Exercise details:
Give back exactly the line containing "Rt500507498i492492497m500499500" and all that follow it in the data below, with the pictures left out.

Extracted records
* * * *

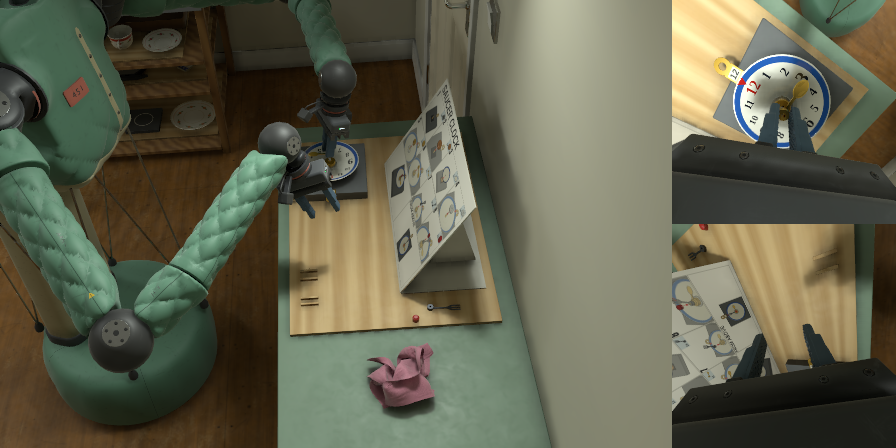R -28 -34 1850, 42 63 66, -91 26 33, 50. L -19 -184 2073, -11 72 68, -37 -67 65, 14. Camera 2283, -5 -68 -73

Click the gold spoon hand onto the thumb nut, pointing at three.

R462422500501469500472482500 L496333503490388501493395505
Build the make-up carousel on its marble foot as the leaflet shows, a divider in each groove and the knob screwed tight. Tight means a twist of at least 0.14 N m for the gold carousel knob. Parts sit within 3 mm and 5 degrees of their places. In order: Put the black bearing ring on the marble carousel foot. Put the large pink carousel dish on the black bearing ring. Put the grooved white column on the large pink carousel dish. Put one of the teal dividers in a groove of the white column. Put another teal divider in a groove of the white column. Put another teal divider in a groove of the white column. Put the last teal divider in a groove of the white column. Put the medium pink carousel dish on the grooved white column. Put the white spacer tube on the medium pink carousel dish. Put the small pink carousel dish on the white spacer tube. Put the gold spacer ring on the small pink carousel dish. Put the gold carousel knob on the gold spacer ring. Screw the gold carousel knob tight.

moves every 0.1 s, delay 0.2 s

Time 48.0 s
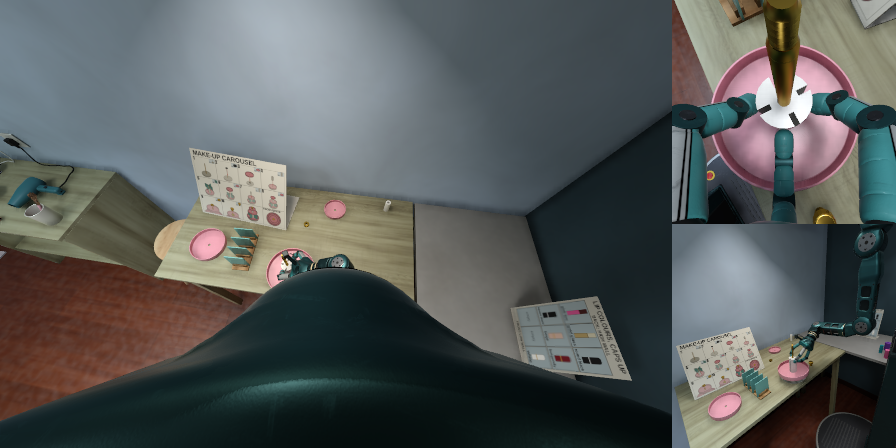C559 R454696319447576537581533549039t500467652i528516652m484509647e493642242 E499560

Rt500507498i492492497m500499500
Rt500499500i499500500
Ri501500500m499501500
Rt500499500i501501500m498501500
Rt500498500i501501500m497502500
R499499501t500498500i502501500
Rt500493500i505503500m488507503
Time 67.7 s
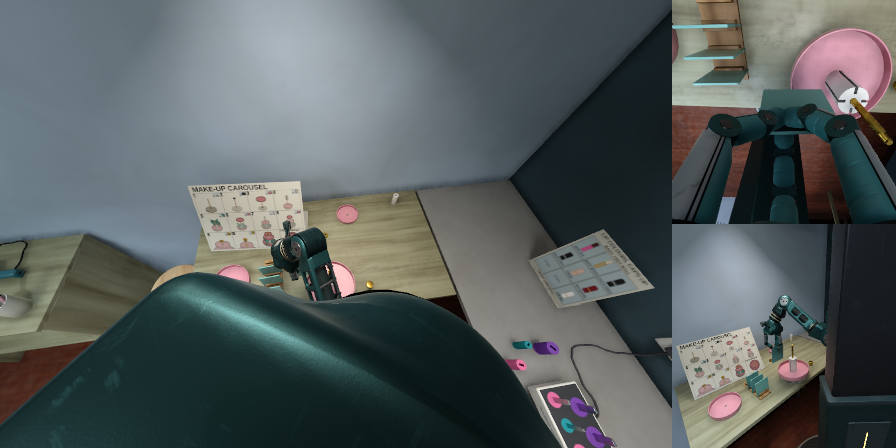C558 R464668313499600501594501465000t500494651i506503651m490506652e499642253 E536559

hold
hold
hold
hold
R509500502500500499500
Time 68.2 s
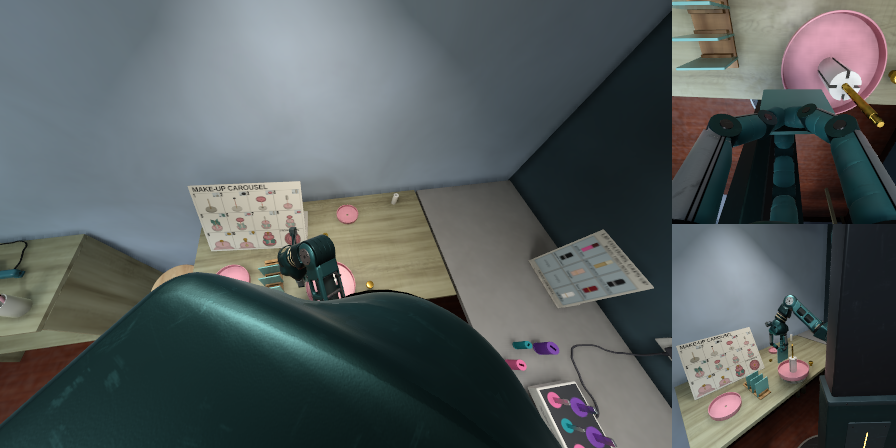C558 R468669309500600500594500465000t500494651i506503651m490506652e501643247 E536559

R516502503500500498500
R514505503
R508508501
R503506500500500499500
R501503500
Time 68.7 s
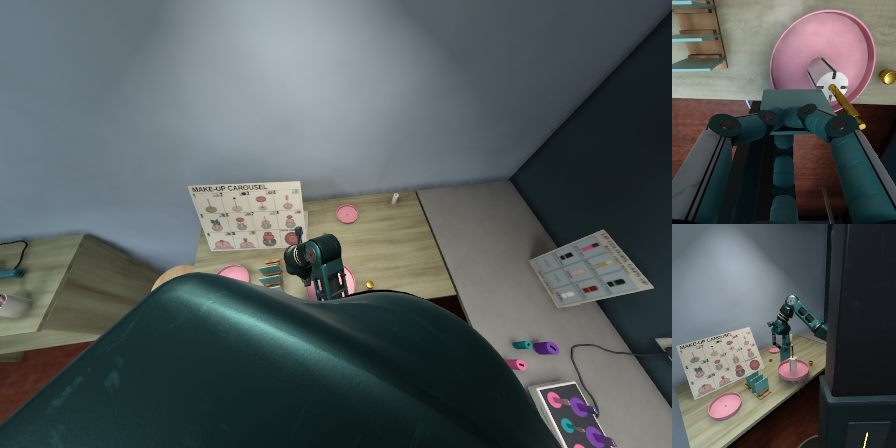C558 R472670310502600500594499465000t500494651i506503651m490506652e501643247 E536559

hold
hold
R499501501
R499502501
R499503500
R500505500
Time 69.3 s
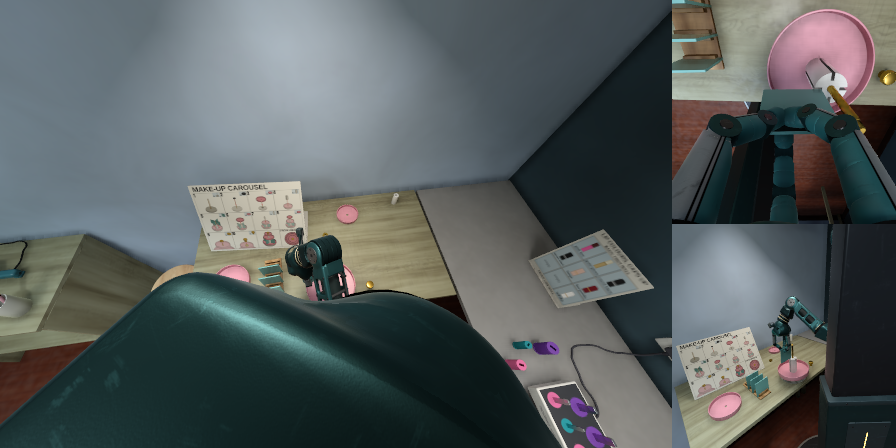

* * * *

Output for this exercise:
Rt500507498i492492497m500499500
Rt500499500i499500500
Ri501500500m499501500
Rt500499500i501501500m498501500
Rt500498500i501501500m497502500
R499499501t500498500i502501500
Rt500493500i505503500m488507503
Time 67.7 s
C558 R464668313499600501594501465000t500494651i506503651m490506652e499642253 E536559

hold
hold
hold
hold
R509500502500500499500
Time 68.2 s
C558 R468669309500600500594500465000t500494651i506503651m490506652e501643247 E536559

R516502503500500498500
R514505503
R508508501
R503506500500500499500
R501503500
Time 68.7 s
C558 R472670310502600500594499465000t500494651i506503651m490506652e501643247 E536559

hold
hold
R499501501
R499502501
R499503500
R500505500
Time 69.3 s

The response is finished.